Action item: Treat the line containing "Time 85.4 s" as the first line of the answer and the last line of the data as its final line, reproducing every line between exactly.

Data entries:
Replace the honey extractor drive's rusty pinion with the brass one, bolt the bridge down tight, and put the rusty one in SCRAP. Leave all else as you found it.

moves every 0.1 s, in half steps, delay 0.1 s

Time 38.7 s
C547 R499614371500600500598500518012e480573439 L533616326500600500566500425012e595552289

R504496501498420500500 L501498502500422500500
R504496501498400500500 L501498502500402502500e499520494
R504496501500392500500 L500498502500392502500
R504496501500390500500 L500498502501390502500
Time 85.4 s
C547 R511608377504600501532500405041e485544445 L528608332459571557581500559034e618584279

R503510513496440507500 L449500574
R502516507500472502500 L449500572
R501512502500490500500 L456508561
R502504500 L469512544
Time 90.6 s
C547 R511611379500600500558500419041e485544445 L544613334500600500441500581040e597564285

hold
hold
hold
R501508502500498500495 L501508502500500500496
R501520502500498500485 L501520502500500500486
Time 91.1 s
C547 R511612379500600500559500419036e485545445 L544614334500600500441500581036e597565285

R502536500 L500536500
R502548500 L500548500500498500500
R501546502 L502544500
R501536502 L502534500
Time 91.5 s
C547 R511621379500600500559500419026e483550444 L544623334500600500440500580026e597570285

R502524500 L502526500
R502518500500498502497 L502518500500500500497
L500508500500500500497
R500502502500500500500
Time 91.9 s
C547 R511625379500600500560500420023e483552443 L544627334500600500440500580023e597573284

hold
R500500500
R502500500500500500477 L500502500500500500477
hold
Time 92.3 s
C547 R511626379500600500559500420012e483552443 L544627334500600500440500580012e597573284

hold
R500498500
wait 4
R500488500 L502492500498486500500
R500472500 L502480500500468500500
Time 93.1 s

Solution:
Time 85.4 s
C547 R511608377504600501532500405041e485544445 L528608332459571557581500559034e618584279

R503510513496440507500 L449500574
R502516507500472502500 L449500572
R501512502500490500500 L456508561
R502504500 L469512544
Time 90.6 s
C547 R511611379500600500558500419041e485544445 L544613334500600500441500581040e597564285

hold
hold
hold
R501508502500498500495 L501508502500500500496
R501520502500498500485 L501520502500500500486
Time 91.1 s
C547 R511612379500600500559500419036e485545445 L544614334500600500441500581036e597565285

R502536500 L500536500
R502548500 L500548500500498500500
R501546502 L502544500
R501536502 L502534500
Time 91.5 s
C547 R511621379500600500559500419026e483550444 L544623334500600500440500580026e597570285

R502524500 L502526500
R502518500500498502497 L502518500500500500497
L500508500500500500497
R500502502500500500500
Time 91.9 s
C547 R511625379500600500560500420023e483552443 L544627334500600500440500580023e597573284

hold
R500500500
R502500500500500500477 L500502500500500500477
hold
Time 92.3 s
C547 R511626379500600500559500420012e483552443 L544627334500600500440500580012e597573284

hold
R500498500
wait 4
R500488500 L502492500498486500500
R500472500 L502480500500468500500
Time 93.1 s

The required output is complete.